Patchy electricity supply and the lingering threat of strikes are likely to compound the damage caused by a weaker rand, which plunged briefly to 14.00 against the dollar on August 24 and is still under pressure.

Data on Monday showed that sales contracted by 8.2 percent, following a 6.1 percent contraction in July.

SA'S TOP 100 VEHICLE SALES - AUGUST

“Importers will be subjected to the full impact of the exchange rate weakness. It will result in above-inflation new vehicle price increases,” Naamsa director Nico Vermeulen told Reuters.

“The pressure is on the automotive franchise value chain - that is dealers and retailers. They are experiencing pressure on margins and very challenging trading conditions all round.”

The trade balance swung back into deficit, stoking fears the economy was headed for recession.
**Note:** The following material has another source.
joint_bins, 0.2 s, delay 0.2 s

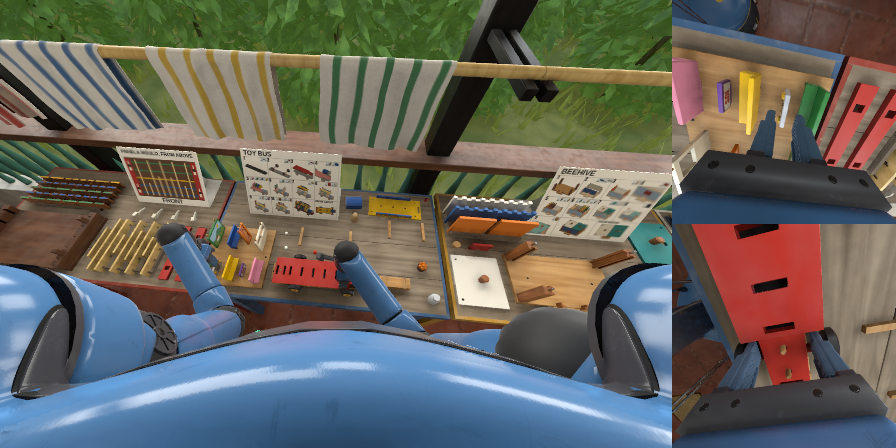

The motor industry's contribution to gross domestic product has slowed to around 7.5 percent in 2014 from around 12 percent a decade ago.

EXPORTS COULD BE BETTER

Cities like East London and Port Elizabeth depend on it almost entirely, producing half of the country's passenger vehicles and generating more than half of its motor exports.

“The weaker rand makes it more costly to import but we do have the benefit of an export programme, although our export numbers are moderate in comparison to what they potentially could be,” said Clynton Yon, senior communications manager at Toyota South Africa.

High debt levels in South African households and the prospect of higher interest rates would also restrain local demand, said Wessel Steffens of Absa's vehicle and asset finance division.

The SA Reserve Bank raised domestic rates to 6 percent in July - the first rise in a year - despite lacklustre growth, citing inflationary pressure partly stemming from a weaker rand.

“The weaker rand pushes up the cost of raw materials and raises the domestic cost base,” said Isaac Matshego, an economist at Nedbank, adding that structural weaknesses in the economy were also hurting the sector.